Last month, we published a recap of the important HR trends that caught our attention in 2017. This month, to kick off the new year, we’ve decided to take a look ahead: Here’s our best guess at the seven big HR trends most likely to become industry talking points in 2018.

1. Spending accounts: Meeting employee demand for greater flexibility

Employees are growing increasingly impatient with the inherent limitations of traditional benefit plans. They’d much prefer (and often demand) packages that give them more flexibility, allowing them to use health benefits as they personally see fit.

The ideal solution in this regard is health and/or lifestyle spending accounts, or HSAs and LSAs. HSAs (also known as Health Reimbursement Arrangements or HRAs) offer employees reimbursement for certain eligible health expenses, while LSAs do the same in the personal-wellness arena (reducing out-of-pocket purchases for things like running shoes or meditation classes).

One recent report estimates the number of HSA accounts will climb from around 21 million in 2017 to more than 34 million in 2020. If your employees don’t already have these accounts today, you can bet they’re going to ask for them tomorrow.

2. Health and wellness programs: Bringing wellness to the workplace

No longer are health and wellness programs extracurricular, out-of-office activities.
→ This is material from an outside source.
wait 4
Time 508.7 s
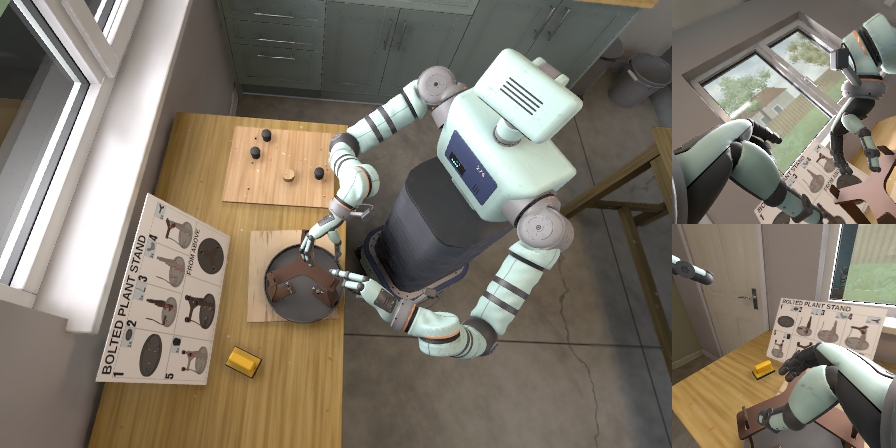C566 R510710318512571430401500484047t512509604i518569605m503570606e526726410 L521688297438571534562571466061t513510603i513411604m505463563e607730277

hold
These initiatives are now offered by 14% of all employers, including half of businesses with 200-plus workers.

League’s own Health@Work program, for example, offers employees everything from onsite massages and nutrition consultations to group fitness classes and team-building workshops.

The idea: Give employees access to healthy living in the workspace, and you’ll save money down the road in lower healthcare costs.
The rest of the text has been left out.